After U.N. Theater, Muscle Prevails
Coming back from Baghdad on his way to New York Tuesday evening, Kofi Annan stopped in Paris for dinner with Jacques Chirac. While heaping praise on the U.N. secretary general for his magnificent diplomatic feat, French diplomats and commentators made it clear that it was French diplomacy and Chirac’s statecraft that had won the day. They cited Chirac’s bold speech calling for an end to the sanctions and his well-timed refusal to participate in the planned U.S. attack. The French, they said, had triumphed for bringing the enforcement of U.N. resolutions back to the Security Council. That Annan reported to Chirac before making his formal presentation to the Security Council was proof enough.

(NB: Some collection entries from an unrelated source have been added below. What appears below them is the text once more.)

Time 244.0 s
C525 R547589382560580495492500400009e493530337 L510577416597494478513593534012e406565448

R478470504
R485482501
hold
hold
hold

In Rome, too, there was enthusiastic praise for Annan’s diplomacy, but strangely enough, Chirac’s crucial role went unrecognized. An undersecretary at the Farnesina patiently explained that it was Prime Minister Romano Prodi’s meeting with Boris Yeltsin earlier this month that had achieved the great victory for peace. When the agreement with Saddam Hussein was published, the whole world would see that it faithfully “reflected the key points of the Prodi-Yeltsin communique.” Oddly enough, that communique had attracted no notice at all outside Italy, not even a passing comment from the State Department, even though it amounted to a frontal attack on U.S. policy.
Tony Blair is not worried about Continental posturing. British diplomats do not risk demotion for having failed to book Kofi Annan for tea. French diplomacy, the British explain, has been reduced to charade: No longer able to achieve anything of substance, the highest aim of the French is to sustain the illusion that France is influential.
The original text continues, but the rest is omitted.